I found this a beautiful book which speaks deeply of the margins. Because of his opposition to Fascism, Carlo Levi was banished at the start of the Abyssinian War in 1935 to a small village, Gagliano, in a remote province of southern Italy.
The first chapter contains a description of the margins which I find powerful and moving:
‘We’re not Christians,’ they say. ‘Christ stopped short of here, at Eboli.’ ‘Christian’, in their way of speaking, means ‘human being’, and this almost proverbial phrase that I have so often heard them repeat may be no more than the expression of a hopeless feeling of inferiority. We’re not Christians, we’re not human beings; we’re not thought of as men but simply as beasts, beasts of burden, or even less than beasts, mere creatures of the wild.

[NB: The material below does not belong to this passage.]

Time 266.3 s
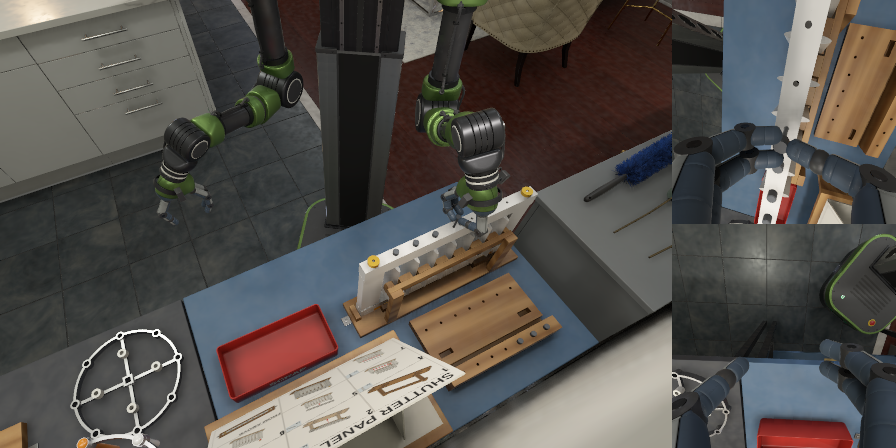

Towards the end of the book, he recounts going up North for a family funeral. In the train back down south again, he meditates on his feeling of strangeness, and the lack of understanding amongst his friends who concerned themselves with political questions: ‘They had all asked about conditions in the south and I had told them what I knew. But although they listened with apparent interest, very few of them seemed really to follow what I was saying….Many of them were very able, and all claimed to have meditated on the ‘problem of the south’ and to have formulated plans for its solution. But just as their schemes and the very language in which they were couched would have been incomprehensible to the peasants, so were the life and needs of the peasants a closed book to them, and one which they did not even bother to open.’
It reminds me of many of todays comments by those concerned with those living in Grenfell Tower, suggesting that others are out of touch with them.